(MENAFN - Khaleej Times) Damascus had the audacity to hold elections, apparently as part of an effort to woo the international community.
The exercise was part of reforms package that President Bashar Al Assad introduced last year, and even came up with a new constitution that pledges guarantees to the minorities and the dispossessed groups in the affairs of the state.
As the proverb goes, one side is appreciate-able and the other is condemnable, so is the case with the ballot held on Monday. It might be an earnest endeavour on the part of the Baath Party, which finds itself on the edges and too feeble to assert, to open up the society and make room for a pluralistic dispensation. Perhaps that is why seats in the 250-member parliament are assigned for farmers and workers, and a bar has been placed on religious, tribal and denominational affiliations in creating new political parties. But that seems to have ended up with eggs on the face as a very thin turnout was reported and the ballot dubbed as sham in the absence of credible contesters from the civil-strife ridden society.
This is an issue that will keep resurfacing as Assad goes on to further his agenda of so-called reforms. With violence raging across the length and breadth of the country, an election to merely create a new tier of participation and that too under the tutelage of the reining administration was unwarranted. With an ineffective participation from the opposition, the polls have ended up as one more cushion for the Baath Party to engage in muscle flexing.
How can popular discontent be tamed with such elections when the demand is one of change in the pyramid structure upside down? The polls, the first in almost 40 years not to guarantee a clean sweep to the ruling party, could have gathered an iota of credibility if they had been further delayed till peace is restored and the ongoing gunfight comes to an end.
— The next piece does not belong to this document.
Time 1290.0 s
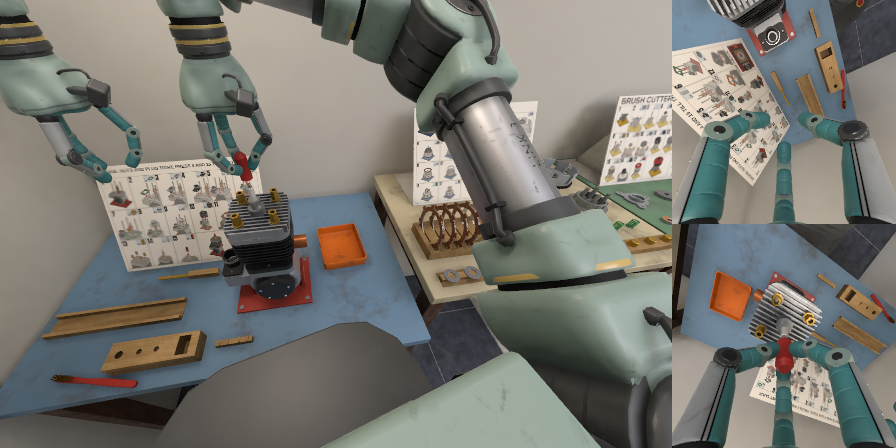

The need of the hour is to stall the imbroglio that is exploding into a civil war and also driving hundreds and thousands into diaspora across the borders.
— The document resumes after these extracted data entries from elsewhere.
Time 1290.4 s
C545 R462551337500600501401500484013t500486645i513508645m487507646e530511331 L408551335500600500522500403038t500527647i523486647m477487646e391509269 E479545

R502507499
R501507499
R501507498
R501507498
This is the time for UN special envoy Kofi Annan to revisit the understanding that he had stuck with Assad, and without commenting on the parliamentary polls try to encourage his dispensation to do more on reforms, and especially in terms of putting an end to his security forces, trigger-happiness. The rebels on their end too have acted too irresponsibility in bringing the fight to the brink. The phenomenon of blame game and acts in solitary for point scoring hasn't helped further peace.